I'm unclear why its creating this interim file, if I just do
cd destination folder
tar -zxvf source file
it works without running out of space, but I need to uncompress it using pure Java not the command line
Is there a better way to compress the folder as Im not constrained to any particular format as long as it can be uncompressed with Java code. I cannot modify/reconfigure the size of the two filesystems - it needs to work within these boundaries.
Upvotes: 0
Views: 450
Reputation: 13190
FYI:Just realized that in a tar.gz file the files are tarred and then then tar file is gzipped so when uncompressing the interim step of the unzipping to a tar is difficult to avoid. However if I manually gzip each file and then tar as follows:
cd foldertozip
gzip *
cd ..
tar -cvf foldertozip.tar folderzip
the size of foldertozip.tar is exactly the same as the original foldertozip.tar.gz but the interim step is not required.
Then later on I can:
So the only additional temporary space we use on 6GB fs is what is required as decompress each gz file.
I've tested this out and it worked for me.
Upvotes: 1
Reputation: 11440
You got me curious about this one, and yea it wasn't to difficult.
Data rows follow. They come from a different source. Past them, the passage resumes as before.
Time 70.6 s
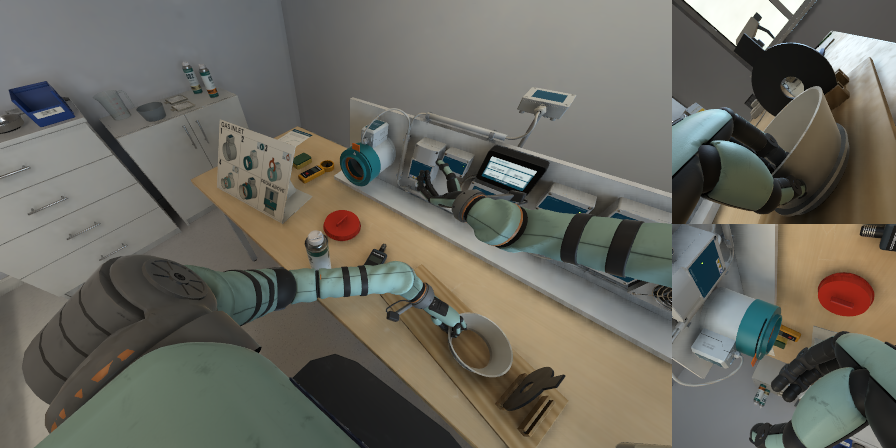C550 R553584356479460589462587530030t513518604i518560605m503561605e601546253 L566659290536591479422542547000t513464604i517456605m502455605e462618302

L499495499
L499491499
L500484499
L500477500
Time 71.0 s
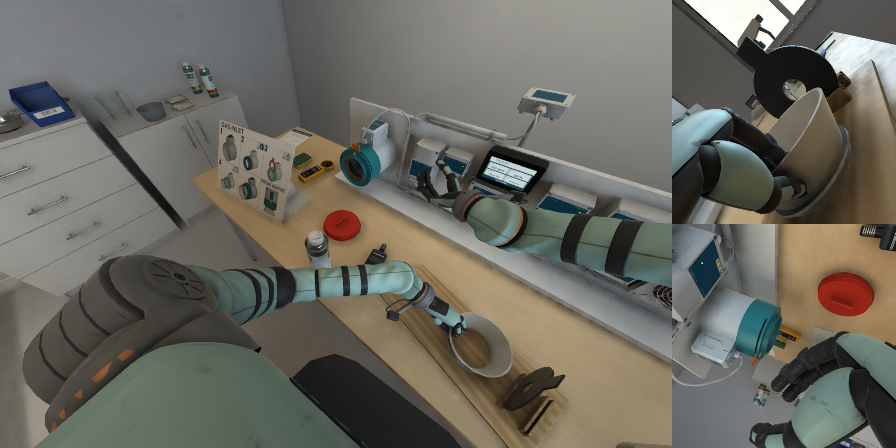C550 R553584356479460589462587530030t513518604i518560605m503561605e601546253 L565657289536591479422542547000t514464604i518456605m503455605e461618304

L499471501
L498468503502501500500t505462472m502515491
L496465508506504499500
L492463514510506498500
I used a TCP Server and Client just to completely separate out the Input/Output streams to ensure there were no shenanigans.
Essentially read in the raw ZIP data on the server and send it to the client. The client then interprets that data as a ZipInputStream
and writes all the entries to an output folder. Turns out you dont even need to send in big chunks of data, only the buffers are really allocated. I profiled it sending over a 200mb zip file and the memory consumption barely got off the ground.
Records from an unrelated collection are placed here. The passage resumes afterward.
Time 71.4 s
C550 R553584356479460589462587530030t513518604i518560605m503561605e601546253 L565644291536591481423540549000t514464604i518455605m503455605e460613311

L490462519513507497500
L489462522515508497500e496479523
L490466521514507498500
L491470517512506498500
You do get a nice SocketException
at the end but that is expected because I didnt add hardly any error handling other than the required. The client closes the connection and the server doesnt like that so it throws an error but all the data is done so who cares!
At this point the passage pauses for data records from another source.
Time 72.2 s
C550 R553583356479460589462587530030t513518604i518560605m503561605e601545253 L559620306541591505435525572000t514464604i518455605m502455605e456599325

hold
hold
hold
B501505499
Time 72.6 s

I wrote This code for ZIP files because I wasnt paying attention but I figured I would post anway. You can adapt it to use a TAR input stream using some libraries online But the code should give the general Jist.
/**
* @param args
* @throws Exception
*/
public static void main(String[] args) throws Exception {
Object serverWait = new Object();
startServer(serverWait);
synchronized (serverWait) {
// make sure our server is started and accepting clients, otherwise we run the risk of starting the client before the server is started
serverWait.wait(2000);
}
startClient();
}
private static void startServer(final Object serverWait) {
new Thread(new Runnable() {
@Override
public void run() {
ServerSocket serverSocket = null;
Socket socket = null;
InputStream is = null;
try {
serverSocket = new ServerSocket(5555);
synchronized (serverWait) {
serverWait.notify();
}
socket = serverSocket.accept();
System.out.println("Client accepted, sending data");
// just send over the raw zip file and let the client sort through how to parse it
is = new FileInputStream("f:\\so\\zip_transfer\\ZipFile.zip");
int numRead = 0;
byte [] buffer = new byte[2048];
while((numRead = is.read(buffer)) != -1) {
socket.getOutputStream().write(buffer, 0, numRead);
}
} catch (IOException e) {
e.printStackTrace();
} finally {
safeClose(socket);
safeClose(serverSocket);
safeClose(is);
}
}
}).start();
}
private static void startClient() {
new Thread(new Runnable() {
@Override
public void run() {
Socket socket = null;
ZipInputStream is = null;
try {
socket = new Socket("127.0.0.1", 5555);
System.out.println("Client connected, retrieving data");
// the data we are receiving is in zip format
is = new ZipInputStream(socket.getInputStream());
extactZipInputStream(is, new File("f:\\so\\zip_transfer\\OutputDirectory"));
} catch (IOException e) {
e.printStackTrace();
} finally {
safeClose(socket);
safeClose(is);
}
}
}).start();
}
public static void extactZipInputStream(ZipInputStream is, File outputFolder) throws ZipException, IOException {
ZipEntry entry = null;
// Just keep going until we dont have any entries left.
while((entry = is.getNextEntry()) != null) {
System.out.println("Entry: " + entry.getName());
File file = new File(outputFolder, entry.getName());
if(entry.isDirectory()) {
// make all the path a direcotyr
file.mkdirs();
} else {
// last one isnt a directory its our file, only make our parents
file.getParentFile().mkdirs();
// write the file to the system
FileOutputStream fos = new FileOutputStream(file);
int numRead = 0;
byte [] buffer = new byte[2048];
while((numRead = is.read(buffer)) != -1) {
fos.write(buffer, 0, numRead);
}
fos.close();
}
is.closeEntry();
}
}
private static void safeClose(Closeable closable) {
try {
if(closable != null) {
closable.close();
}
} catch (IOException e) {
e.printStackTrace();
}
}
Upvotes: 0